Asbestos might be safe while undisturbed but it's extremely dangerous when damaged and fibres become airborne. The report found that asbestos is present in almost every one of parliament's 98 risers (the vertical shafts carrying pipes and wiring between floors) – and these areas are at risk of damage from leaking steam and water.

If asbestos fibres contaminate air ducts, "it is easy to see how one of the chambers, committee rooms or other essential offices might have to be closed down immediately and could be out of action for a significant period of time", the committee says.

The lifts are breaking down.

The Palace of Westminster has 28 lifts, the oldest dating from 1893. A pre-feasibility study in 2012 found that the lifts are "becoming increasingly prone to failure" and only nine are wide enough to be accessed by wheelchair users.
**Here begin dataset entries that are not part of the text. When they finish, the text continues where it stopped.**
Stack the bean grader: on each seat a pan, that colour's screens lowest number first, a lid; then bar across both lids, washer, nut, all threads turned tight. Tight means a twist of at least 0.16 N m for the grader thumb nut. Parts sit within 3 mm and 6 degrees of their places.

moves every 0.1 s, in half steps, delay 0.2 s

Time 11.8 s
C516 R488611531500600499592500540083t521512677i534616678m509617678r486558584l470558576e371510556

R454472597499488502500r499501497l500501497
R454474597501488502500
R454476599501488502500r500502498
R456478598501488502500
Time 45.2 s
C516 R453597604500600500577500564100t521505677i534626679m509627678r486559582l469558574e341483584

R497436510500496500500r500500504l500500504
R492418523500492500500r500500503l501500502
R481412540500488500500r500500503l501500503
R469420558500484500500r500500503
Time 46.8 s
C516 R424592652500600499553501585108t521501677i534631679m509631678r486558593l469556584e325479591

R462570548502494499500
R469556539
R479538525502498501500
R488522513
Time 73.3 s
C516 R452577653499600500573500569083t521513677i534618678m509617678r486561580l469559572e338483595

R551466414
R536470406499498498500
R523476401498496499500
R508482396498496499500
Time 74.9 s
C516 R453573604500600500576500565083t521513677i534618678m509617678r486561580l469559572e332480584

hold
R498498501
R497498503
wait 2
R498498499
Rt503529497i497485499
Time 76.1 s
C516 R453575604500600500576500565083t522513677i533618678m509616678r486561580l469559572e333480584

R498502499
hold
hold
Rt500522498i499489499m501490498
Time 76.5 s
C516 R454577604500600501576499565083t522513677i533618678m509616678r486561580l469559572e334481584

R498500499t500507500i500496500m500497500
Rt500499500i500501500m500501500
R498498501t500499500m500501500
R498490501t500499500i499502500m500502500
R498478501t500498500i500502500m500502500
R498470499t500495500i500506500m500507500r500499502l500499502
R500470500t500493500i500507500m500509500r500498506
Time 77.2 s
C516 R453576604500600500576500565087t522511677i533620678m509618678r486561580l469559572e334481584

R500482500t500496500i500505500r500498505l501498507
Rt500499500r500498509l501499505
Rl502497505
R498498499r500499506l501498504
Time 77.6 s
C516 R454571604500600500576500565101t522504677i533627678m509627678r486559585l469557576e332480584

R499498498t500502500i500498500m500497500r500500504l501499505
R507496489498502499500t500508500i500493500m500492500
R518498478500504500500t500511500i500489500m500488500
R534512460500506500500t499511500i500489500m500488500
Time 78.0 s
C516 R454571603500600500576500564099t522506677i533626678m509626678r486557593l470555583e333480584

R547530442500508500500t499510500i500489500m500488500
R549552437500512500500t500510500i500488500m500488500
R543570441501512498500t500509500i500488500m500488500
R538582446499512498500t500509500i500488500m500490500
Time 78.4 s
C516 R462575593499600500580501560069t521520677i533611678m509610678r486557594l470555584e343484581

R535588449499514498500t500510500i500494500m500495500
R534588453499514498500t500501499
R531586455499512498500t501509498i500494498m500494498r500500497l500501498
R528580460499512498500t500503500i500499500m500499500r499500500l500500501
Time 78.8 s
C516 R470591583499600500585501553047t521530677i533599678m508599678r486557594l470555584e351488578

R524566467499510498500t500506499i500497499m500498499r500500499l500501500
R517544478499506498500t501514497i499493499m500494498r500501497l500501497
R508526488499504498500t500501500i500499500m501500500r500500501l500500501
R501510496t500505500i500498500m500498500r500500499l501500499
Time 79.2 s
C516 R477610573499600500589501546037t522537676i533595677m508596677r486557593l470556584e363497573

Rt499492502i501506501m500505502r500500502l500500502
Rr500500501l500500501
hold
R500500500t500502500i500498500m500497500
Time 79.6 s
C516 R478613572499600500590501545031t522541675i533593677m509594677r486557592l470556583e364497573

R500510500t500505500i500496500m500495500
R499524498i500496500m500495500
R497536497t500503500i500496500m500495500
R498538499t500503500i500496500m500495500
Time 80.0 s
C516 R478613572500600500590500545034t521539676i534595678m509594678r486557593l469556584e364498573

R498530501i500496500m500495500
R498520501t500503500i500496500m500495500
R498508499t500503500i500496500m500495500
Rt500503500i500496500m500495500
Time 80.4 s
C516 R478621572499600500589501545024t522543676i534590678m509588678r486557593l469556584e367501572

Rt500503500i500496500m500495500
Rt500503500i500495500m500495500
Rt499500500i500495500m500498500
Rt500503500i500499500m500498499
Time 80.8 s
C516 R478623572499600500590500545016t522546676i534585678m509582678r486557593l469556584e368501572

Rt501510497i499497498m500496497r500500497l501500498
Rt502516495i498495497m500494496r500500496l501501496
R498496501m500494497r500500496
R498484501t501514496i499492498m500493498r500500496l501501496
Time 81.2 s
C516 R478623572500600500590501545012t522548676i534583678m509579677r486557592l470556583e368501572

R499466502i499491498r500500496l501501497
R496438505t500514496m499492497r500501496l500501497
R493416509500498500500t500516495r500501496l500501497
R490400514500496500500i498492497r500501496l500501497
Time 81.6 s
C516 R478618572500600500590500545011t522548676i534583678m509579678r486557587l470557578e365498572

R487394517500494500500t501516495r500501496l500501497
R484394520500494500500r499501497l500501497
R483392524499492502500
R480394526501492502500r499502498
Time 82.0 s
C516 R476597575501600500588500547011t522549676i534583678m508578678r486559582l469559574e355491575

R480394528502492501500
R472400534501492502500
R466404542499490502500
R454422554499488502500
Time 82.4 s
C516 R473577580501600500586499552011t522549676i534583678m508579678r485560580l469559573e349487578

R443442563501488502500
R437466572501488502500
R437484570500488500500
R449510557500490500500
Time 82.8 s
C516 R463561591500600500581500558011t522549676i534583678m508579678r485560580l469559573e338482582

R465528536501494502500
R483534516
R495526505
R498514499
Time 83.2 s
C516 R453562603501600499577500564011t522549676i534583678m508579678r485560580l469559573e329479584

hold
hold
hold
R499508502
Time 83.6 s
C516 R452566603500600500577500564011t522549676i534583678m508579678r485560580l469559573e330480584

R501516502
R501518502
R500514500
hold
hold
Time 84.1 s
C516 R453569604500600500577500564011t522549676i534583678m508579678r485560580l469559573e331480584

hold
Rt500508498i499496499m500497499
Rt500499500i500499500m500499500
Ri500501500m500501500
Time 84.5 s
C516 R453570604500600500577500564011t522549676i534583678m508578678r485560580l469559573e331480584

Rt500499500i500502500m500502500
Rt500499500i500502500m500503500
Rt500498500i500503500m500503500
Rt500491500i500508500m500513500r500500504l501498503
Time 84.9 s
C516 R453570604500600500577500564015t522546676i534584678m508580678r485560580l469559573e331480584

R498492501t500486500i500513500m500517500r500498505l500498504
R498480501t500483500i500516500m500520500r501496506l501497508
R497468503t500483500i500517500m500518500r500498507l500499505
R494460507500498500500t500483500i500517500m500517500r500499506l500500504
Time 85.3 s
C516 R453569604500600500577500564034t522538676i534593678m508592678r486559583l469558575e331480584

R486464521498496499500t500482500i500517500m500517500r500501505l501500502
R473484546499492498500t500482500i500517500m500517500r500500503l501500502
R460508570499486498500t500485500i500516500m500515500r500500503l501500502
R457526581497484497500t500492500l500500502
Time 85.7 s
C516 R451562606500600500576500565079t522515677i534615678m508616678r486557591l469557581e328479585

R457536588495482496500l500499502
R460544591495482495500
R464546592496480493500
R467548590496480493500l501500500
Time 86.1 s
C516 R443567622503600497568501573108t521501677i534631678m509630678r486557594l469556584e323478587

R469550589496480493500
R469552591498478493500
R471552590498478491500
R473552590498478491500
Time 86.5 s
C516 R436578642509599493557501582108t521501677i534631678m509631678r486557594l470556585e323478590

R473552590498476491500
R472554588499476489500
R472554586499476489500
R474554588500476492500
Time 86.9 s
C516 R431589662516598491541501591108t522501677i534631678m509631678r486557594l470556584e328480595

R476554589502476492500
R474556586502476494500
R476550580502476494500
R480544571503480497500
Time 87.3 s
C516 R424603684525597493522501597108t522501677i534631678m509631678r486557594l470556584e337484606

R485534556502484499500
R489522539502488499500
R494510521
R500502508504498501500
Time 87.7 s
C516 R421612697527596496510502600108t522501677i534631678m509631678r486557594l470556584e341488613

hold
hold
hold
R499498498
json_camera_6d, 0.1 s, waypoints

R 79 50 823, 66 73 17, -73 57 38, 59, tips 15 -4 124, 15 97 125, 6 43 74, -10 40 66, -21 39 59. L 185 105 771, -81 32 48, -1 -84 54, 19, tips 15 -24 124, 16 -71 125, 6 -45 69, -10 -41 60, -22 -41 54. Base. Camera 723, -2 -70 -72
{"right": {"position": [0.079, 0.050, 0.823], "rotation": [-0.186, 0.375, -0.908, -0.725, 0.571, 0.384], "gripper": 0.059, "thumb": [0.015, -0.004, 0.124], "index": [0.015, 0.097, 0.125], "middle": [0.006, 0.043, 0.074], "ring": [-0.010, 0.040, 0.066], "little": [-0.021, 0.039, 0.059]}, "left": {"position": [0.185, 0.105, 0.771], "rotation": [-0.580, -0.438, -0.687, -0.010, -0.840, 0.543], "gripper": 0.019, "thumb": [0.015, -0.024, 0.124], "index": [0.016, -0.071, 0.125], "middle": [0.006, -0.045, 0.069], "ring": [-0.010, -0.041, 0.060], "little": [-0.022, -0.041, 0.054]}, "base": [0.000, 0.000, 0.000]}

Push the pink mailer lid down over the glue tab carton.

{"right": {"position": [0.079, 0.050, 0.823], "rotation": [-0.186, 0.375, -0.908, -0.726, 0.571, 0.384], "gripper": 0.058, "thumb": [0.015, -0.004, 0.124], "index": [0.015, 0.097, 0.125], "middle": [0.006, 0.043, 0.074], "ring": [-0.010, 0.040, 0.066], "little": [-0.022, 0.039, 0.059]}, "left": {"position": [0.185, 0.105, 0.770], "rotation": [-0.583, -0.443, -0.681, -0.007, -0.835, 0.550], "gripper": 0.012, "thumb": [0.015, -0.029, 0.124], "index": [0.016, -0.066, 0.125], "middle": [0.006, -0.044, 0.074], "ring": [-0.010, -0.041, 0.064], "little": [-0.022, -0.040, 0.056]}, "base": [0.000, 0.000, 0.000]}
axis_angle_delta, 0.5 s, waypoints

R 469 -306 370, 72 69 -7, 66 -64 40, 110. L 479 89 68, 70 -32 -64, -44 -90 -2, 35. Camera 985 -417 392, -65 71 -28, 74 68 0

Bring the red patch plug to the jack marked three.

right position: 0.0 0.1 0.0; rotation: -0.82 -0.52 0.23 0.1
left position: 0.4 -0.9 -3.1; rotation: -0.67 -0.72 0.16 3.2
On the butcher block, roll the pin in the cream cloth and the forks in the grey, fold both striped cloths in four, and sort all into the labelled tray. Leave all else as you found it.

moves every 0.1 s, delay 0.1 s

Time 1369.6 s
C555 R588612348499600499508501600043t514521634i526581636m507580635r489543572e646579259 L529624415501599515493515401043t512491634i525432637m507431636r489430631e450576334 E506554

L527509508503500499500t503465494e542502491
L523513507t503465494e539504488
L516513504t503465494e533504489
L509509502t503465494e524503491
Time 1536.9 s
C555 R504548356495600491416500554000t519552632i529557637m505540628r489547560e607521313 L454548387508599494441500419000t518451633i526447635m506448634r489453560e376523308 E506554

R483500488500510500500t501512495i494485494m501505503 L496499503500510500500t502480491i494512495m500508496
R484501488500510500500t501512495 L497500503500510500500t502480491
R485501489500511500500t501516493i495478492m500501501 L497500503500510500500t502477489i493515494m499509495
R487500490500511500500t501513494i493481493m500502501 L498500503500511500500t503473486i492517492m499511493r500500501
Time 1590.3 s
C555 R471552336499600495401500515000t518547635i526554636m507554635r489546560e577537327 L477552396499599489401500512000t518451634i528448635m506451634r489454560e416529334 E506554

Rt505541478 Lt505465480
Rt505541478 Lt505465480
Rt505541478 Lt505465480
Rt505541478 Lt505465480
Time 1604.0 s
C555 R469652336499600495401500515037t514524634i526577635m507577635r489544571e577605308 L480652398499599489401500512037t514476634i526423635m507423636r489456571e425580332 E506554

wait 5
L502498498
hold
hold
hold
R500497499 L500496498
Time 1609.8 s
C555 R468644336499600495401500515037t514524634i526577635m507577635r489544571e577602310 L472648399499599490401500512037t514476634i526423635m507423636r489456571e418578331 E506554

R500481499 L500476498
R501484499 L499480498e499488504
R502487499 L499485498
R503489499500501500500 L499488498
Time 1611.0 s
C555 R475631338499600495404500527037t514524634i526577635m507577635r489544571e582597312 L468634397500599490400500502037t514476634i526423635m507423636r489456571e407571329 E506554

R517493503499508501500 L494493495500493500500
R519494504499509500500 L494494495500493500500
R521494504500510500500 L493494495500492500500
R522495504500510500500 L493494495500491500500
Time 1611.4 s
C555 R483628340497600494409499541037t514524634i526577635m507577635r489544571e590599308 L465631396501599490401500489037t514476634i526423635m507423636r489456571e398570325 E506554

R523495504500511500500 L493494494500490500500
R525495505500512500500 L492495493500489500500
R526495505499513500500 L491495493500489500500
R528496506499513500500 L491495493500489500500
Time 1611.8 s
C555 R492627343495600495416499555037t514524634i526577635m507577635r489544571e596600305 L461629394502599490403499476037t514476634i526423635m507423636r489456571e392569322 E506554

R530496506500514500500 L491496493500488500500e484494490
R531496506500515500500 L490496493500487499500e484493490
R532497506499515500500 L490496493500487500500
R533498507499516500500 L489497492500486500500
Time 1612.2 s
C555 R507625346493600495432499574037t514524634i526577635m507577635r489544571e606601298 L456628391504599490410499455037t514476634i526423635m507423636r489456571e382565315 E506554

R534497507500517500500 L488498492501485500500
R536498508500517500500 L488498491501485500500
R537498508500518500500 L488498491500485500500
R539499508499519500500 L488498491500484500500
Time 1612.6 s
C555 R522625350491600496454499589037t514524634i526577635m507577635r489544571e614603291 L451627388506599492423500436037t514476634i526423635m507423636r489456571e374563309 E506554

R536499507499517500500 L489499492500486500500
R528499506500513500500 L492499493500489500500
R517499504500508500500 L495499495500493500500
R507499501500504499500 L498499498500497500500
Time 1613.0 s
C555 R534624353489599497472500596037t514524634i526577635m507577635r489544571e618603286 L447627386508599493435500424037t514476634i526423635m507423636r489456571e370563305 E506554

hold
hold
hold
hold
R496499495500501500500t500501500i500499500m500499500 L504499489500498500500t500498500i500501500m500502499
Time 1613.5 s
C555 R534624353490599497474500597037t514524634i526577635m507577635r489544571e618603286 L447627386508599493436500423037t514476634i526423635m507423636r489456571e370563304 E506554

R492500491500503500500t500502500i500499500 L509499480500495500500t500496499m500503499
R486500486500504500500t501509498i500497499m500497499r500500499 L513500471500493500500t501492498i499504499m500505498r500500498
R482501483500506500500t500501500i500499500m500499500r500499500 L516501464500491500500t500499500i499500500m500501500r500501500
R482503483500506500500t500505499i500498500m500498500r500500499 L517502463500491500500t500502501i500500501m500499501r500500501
But why does all this work need doing right now?

It's the ageing mechanical and electrical (M&E) services – all those systems hidden from view that have been patched up over the years – that make the need for an overhaul so urgent.

"Complete and sudden failure of the M&E services — the kind that would require the palace to be abandoned immediately — is a real possibility," the report says. "This could be a single, catastrophic failure, such as the complete loss of electrical power to one of the chambers, a devastating fire, extensive flooding, or a gas leak requiring a total evacuation.

"We could also see a series of smaller, incremental failures which, over a period of months or years, would seriously impede, or even put a stop to, normal parliamentary work."

Emily Ashton is a senior political correspondent for BuzzFeed News and is based in London.